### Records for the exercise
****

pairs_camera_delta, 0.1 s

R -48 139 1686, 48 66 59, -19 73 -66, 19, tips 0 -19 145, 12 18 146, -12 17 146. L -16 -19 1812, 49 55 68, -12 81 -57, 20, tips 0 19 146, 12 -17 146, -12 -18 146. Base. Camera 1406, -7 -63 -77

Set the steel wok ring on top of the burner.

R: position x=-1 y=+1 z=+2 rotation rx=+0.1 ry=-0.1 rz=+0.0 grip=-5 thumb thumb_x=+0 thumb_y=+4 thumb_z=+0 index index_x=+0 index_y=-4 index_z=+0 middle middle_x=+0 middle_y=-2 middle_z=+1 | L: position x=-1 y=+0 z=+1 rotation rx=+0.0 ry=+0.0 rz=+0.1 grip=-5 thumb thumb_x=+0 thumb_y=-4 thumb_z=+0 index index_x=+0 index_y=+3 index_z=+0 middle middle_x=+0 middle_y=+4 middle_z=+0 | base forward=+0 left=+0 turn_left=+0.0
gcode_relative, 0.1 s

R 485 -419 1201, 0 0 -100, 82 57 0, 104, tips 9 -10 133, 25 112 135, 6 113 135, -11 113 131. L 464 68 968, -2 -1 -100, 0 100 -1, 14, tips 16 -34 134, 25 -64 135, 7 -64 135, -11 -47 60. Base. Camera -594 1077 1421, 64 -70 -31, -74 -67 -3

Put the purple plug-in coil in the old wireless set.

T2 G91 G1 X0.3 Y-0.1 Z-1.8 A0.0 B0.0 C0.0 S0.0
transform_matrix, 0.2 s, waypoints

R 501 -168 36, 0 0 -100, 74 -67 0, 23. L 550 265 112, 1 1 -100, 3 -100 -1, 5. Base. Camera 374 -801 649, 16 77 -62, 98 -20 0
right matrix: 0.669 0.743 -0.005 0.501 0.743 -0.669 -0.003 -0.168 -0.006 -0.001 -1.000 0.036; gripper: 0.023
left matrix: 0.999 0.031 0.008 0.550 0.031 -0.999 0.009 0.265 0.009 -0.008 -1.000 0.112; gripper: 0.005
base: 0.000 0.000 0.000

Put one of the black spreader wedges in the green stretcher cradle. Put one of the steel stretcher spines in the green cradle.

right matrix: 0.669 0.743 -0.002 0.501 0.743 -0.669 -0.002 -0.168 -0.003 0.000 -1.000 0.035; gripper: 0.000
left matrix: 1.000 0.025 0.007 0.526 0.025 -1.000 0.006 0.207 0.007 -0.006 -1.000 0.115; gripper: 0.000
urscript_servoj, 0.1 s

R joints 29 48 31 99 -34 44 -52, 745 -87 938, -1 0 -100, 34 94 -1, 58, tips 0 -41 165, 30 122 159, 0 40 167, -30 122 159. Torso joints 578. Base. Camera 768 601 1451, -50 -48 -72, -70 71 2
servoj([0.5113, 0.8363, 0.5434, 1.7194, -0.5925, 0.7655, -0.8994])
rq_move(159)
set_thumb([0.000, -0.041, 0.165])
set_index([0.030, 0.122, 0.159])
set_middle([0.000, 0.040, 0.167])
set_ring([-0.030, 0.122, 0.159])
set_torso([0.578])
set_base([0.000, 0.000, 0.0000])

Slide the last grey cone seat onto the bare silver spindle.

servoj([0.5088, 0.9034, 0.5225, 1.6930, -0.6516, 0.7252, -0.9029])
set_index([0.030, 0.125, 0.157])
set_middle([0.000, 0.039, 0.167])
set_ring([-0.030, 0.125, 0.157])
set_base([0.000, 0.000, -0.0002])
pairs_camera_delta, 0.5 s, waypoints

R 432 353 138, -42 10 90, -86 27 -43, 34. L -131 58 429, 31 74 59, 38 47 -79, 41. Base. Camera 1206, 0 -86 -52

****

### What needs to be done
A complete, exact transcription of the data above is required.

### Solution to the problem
pairs_camera_delta, 0.1 s

R -48 139 1686, 48 66 59, -19 73 -66, 19, tips 0 -19 145, 12 18 146, -12 17 146. L -16 -19 1812, 49 55 68, -12 81 -57, 20, tips 0 19 146, 12 -17 146, -12 -18 146. Base. Camera 1406, -7 -63 -77

Set the steel wok ring on top of the burner.

R: position x=-1 y=+1 z=+2 rotation rx=+0.1 ry=-0.1 rz=+0.0 grip=-5 thumb thumb_x=+0 thumb_y=+4 thumb_z=+0 index index_x=+0 index_y=-4 index_z=+0 middle middle_x=+0 middle_y=-2 middle_z=+1 | L: position x=-1 y=+0 z=+1 rotation rx=+0.0 ry=+0.0 rz=+0.1 grip=-5 thumb thumb_x=+0 thumb_y=-4 thumb_z=+0 index index_x=+0 index_y=+3 index_z=+0 middle middle_x=+0 middle_y=+4 middle_z=+0 | base forward=+0 left=+0 turn_left=+0.0
gcode_relative, 0.1 s

R 485 -419 1201, 0 0 -100, 82 57 0, 104, tips 9 -10 133, 25 112 135, 6 113 135, -11 113 131. L 464 68 968, -2 -1 -100, 0 100 -1, 14, tips 16 -34 134, 25 -64 135, 7 -64 135, -11 -47 60. Base. Camera -594 1077 1421, 64 -70 -31, -74 -67 -3

Put the purple plug-in coil in the old wireless set.

T2 G91 G1 X0.3 Y-0.1 Z-1.8 A0.0 B0.0 C0.0 S0.0
transform_matrix, 0.2 s, waypoints

R 501 -168 36, 0 0 -100, 74 -67 0, 23. L 550 265 112, 1 1 -100, 3 -100 -1, 5. Base. Camera 374 -801 649, 16 77 -62, 98 -20 0
right matrix: 0.669 0.743 -0.005 0.501 0.743 -0.669 -0.003 -0.168 -0.006 -0.001 -1.000 0.036; gripper: 0.023
left matrix: 0.999 0.031 0.008 0.550 0.031 -0.999 0.009 0.265 0.009 -0.008 -1.000 0.112; gripper: 0.005
base: 0.000 0.000 0.000

Put one of the black spreader wedges in the green stretcher cradle. Put one of the steel stretcher spines in the green cradle.

right matrix: 0.669 0.743 -0.002 0.501 0.743 -0.669 -0.002 -0.168 -0.003 0.000 -1.000 0.035; gripper: 0.000
left matrix: 1.000 0.025 0.007 0.526 0.025 -1.000 0.006 0.207 0.007 -0.006 -1.000 0.115; gripper: 0.000
urscript_servoj, 0.1 s

R joints 29 48 31 99 -34 44 -52, 745 -87 938, -1 0 -100, 34 94 -1, 58, tips 0 -41 165, 30 122 159, 0 40 167, -30 122 159. Torso joints 578. Base. Camera 768 601 1451, -50 -48 -72, -70 71 2
servoj([0.5113, 0.8363, 0.5434, 1.7194, -0.5925, 0.7655, -0.8994])
rq_move(159)
set_thumb([0.000, -0.041, 0.165])
set_index([0.030, 0.122, 0.159])
set_middle([0.000, 0.040, 0.167])
set_ring([-0.030, 0.122, 0.159])
set_torso([0.578])
set_base([0.000, 0.000, 0.0000])

Slide the last grey cone seat onto the bare silver spindle.

servoj([0.5088, 0.9034, 0.5225, 1.6930, -0.6516, 0.7252, -0.9029])
set_index([0.030, 0.125, 0.157])
set_middle([0.000, 0.039, 0.167])
set_ring([-0.030, 0.125, 0.157])
set_base([0.000, 0.000, -0.0002])
pairs_camera_delta, 0.5 s, waypoints

R 432 353 138, -42 10 90, -86 27 -43, 34. L -131 58 429, 31 74 59, 38 47 -79, 41. Base. Camera 1206, 0 -86 -52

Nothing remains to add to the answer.